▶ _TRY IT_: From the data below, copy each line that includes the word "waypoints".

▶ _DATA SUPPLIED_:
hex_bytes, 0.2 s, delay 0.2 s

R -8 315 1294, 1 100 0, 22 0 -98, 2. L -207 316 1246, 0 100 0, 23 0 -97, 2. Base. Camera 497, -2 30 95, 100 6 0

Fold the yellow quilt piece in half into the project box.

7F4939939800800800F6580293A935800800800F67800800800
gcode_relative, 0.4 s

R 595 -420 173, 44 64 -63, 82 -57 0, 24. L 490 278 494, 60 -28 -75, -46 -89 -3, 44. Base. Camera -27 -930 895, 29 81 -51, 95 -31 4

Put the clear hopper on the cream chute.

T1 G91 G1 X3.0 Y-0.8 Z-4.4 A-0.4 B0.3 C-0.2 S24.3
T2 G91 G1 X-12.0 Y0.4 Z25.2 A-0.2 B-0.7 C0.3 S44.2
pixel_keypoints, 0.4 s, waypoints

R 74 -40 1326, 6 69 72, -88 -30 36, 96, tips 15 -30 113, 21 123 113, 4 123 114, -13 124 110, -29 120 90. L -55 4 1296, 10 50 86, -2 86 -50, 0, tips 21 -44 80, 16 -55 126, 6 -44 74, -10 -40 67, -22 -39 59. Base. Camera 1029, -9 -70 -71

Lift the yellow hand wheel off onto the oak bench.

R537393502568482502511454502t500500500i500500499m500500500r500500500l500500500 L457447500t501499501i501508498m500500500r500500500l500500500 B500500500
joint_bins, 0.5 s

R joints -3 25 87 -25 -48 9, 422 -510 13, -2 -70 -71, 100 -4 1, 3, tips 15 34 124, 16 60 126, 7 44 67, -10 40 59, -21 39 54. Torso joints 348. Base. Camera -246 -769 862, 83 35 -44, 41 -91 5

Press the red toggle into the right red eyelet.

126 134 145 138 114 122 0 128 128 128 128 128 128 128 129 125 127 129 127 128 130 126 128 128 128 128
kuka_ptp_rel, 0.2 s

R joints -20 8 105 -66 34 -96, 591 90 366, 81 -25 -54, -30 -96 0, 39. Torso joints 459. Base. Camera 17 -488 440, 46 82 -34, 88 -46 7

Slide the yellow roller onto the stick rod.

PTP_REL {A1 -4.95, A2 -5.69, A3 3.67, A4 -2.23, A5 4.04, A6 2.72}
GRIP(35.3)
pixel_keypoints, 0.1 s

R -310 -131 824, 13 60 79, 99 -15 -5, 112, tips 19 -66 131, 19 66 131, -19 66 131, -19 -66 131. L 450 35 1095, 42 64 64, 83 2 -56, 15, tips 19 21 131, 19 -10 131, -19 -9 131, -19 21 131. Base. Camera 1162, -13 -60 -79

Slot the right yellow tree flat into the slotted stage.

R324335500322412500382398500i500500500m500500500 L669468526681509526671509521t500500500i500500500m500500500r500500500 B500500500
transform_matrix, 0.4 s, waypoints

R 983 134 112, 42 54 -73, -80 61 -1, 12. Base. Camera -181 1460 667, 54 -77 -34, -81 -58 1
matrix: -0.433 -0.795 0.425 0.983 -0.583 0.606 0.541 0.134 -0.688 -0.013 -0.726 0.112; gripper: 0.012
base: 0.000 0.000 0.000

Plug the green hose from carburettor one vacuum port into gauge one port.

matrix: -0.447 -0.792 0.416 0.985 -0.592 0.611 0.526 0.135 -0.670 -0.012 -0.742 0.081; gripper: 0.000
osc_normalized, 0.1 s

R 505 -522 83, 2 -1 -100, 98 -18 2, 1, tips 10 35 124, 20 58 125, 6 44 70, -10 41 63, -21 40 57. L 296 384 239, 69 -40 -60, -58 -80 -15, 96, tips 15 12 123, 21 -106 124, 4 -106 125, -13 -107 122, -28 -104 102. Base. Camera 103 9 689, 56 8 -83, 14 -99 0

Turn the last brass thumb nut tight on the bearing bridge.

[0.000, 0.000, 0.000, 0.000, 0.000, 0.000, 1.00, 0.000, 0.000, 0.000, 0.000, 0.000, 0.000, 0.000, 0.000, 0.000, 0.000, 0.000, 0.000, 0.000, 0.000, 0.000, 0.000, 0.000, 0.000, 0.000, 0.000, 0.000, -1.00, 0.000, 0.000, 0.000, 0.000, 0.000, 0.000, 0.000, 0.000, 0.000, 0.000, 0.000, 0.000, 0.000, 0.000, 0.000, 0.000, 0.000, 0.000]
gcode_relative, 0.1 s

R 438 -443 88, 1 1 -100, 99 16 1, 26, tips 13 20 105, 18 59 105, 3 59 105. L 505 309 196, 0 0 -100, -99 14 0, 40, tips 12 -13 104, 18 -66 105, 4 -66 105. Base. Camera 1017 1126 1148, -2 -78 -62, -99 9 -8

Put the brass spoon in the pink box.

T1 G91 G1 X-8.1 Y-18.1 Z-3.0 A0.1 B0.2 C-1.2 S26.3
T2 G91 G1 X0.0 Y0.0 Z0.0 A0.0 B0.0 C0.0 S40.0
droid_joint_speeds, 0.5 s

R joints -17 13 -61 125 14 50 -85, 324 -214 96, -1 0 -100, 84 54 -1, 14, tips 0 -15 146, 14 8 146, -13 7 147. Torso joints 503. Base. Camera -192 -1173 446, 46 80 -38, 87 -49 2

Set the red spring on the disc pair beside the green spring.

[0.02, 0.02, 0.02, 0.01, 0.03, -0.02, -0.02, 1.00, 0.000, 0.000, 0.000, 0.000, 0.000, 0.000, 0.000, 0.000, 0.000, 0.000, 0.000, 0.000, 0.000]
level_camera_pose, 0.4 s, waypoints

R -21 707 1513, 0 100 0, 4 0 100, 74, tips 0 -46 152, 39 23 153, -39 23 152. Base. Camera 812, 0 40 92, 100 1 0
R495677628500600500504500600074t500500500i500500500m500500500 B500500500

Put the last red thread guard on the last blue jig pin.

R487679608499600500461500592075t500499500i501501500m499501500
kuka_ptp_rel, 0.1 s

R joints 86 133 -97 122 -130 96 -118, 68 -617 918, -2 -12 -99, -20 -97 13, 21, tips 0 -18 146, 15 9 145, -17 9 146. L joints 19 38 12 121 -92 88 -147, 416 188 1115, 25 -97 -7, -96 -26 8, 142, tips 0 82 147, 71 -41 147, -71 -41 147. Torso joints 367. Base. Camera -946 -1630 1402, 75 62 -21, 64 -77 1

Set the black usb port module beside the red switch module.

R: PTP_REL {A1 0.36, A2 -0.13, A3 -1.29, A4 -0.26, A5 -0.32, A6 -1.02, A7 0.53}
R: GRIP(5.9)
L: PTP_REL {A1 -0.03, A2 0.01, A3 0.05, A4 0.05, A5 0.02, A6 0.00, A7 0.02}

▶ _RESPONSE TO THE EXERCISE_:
pixel_keypoints, 0.4 s, waypoints
transform_matrix, 0.4 s, waypoints
level_camera_pose, 0.4 s, waypoints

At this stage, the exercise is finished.